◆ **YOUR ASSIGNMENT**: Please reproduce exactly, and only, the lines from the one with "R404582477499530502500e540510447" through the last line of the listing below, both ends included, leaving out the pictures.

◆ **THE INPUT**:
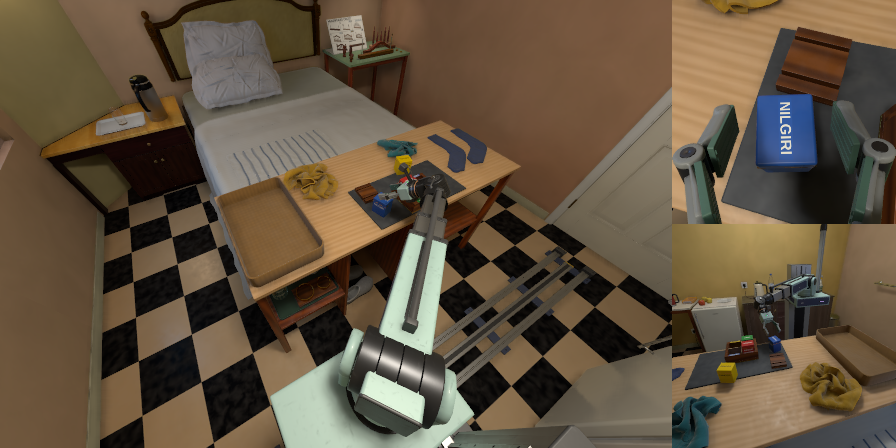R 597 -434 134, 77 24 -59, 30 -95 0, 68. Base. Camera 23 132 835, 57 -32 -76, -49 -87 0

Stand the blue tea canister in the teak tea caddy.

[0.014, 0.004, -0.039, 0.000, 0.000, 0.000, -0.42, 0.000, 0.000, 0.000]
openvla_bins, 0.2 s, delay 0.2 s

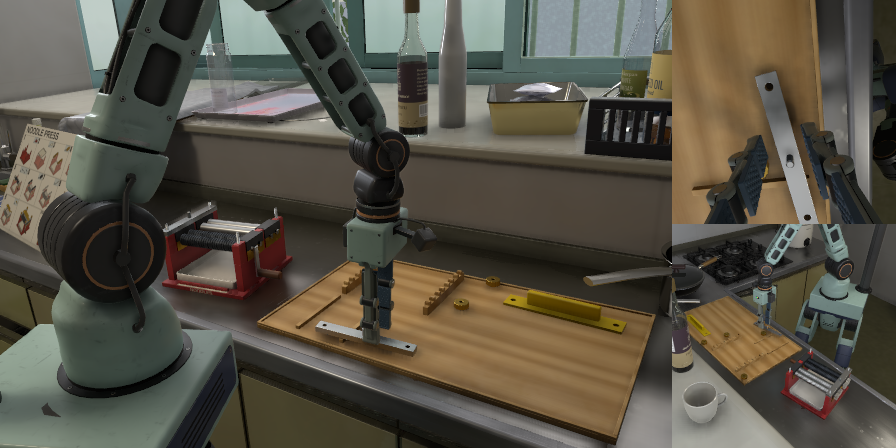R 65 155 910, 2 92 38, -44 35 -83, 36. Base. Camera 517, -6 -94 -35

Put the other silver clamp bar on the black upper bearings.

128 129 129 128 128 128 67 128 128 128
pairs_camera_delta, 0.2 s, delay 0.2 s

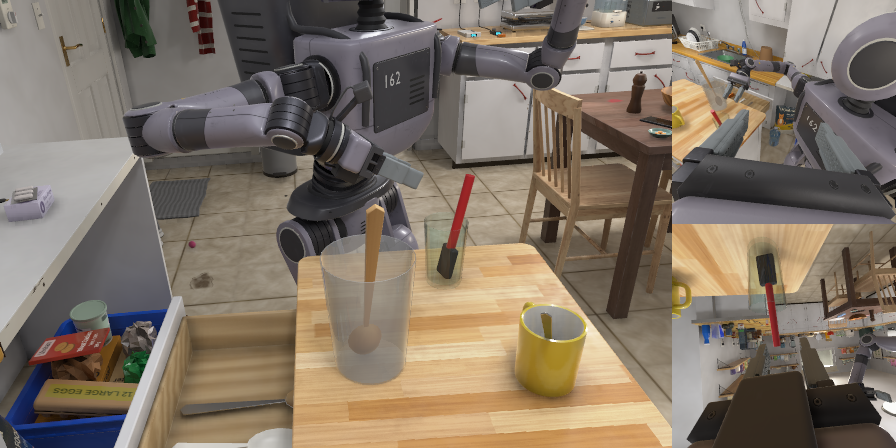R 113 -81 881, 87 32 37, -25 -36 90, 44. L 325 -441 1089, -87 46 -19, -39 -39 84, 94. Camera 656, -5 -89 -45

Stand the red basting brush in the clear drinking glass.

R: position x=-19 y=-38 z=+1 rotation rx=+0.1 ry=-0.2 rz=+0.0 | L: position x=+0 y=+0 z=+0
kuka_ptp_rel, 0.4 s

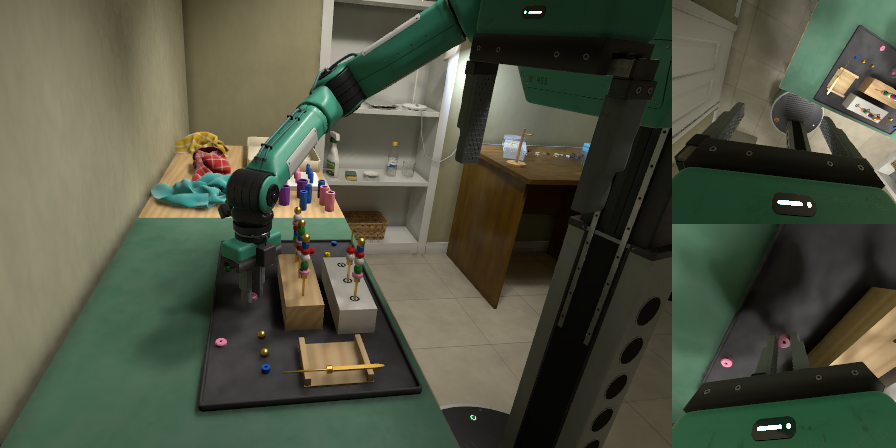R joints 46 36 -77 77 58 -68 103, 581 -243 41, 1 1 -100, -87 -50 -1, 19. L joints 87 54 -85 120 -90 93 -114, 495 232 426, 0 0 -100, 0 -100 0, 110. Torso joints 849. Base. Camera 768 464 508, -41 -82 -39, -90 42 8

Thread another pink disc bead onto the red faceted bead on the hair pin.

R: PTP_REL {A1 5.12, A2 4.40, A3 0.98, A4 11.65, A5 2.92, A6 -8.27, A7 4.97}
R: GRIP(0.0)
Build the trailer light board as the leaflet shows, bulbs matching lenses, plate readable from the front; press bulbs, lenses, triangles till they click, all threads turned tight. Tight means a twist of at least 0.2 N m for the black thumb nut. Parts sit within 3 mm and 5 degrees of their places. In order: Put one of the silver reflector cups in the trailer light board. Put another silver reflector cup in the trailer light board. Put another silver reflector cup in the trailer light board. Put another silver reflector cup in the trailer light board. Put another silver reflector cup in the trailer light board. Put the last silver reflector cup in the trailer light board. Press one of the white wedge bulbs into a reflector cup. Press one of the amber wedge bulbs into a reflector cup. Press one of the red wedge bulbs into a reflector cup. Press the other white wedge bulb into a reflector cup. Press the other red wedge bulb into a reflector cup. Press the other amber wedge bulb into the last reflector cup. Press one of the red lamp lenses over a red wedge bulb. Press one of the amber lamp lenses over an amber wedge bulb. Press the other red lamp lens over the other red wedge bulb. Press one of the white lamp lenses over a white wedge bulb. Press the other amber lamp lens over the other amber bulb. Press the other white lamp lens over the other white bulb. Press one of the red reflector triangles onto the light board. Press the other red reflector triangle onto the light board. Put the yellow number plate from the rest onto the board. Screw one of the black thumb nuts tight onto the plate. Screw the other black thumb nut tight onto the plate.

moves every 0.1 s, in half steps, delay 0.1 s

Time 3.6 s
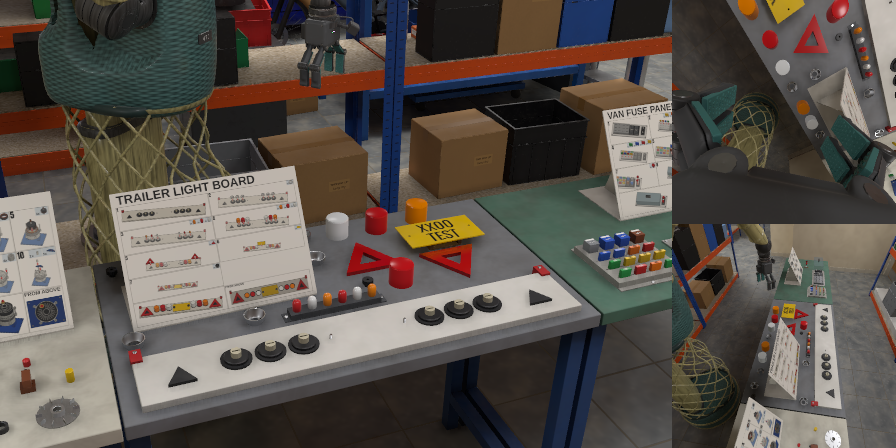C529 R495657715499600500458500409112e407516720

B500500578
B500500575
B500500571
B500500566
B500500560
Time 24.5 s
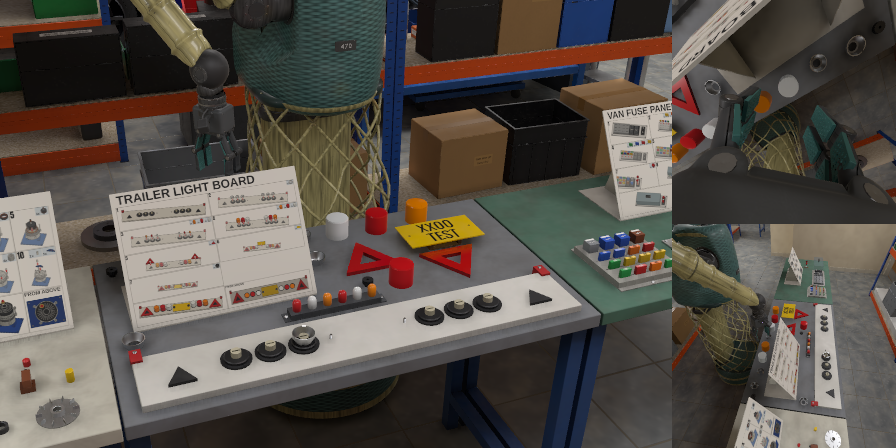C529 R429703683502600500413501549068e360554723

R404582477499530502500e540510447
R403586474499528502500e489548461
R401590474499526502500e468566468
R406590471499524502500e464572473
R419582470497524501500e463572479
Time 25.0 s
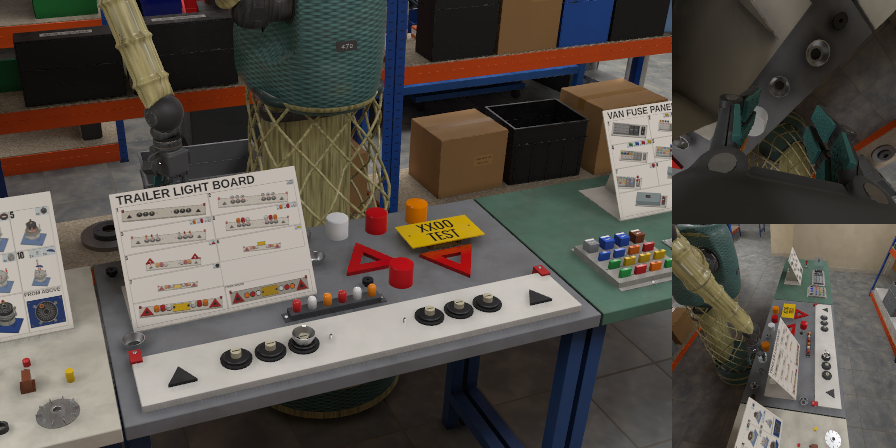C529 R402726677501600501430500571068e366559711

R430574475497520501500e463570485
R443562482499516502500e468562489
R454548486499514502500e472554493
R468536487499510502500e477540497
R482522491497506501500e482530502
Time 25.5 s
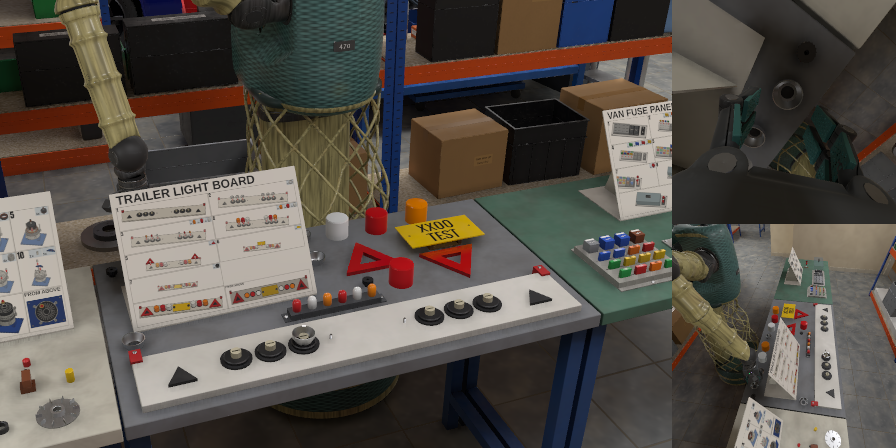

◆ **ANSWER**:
R404582477499530502500e540510447
R403586474499528502500e489548461
R401590474499526502500e468566468
R406590471499524502500e464572473
R419582470497524501500e463572479
Time 25.0 s
C529 R402726677501600501430500571068e366559711

R430574475497520501500e463570485
R443562482499516502500e468562489
R454548486499514502500e472554493
R468536487499510502500e477540497
R482522491497506501500e482530502
Time 25.5 s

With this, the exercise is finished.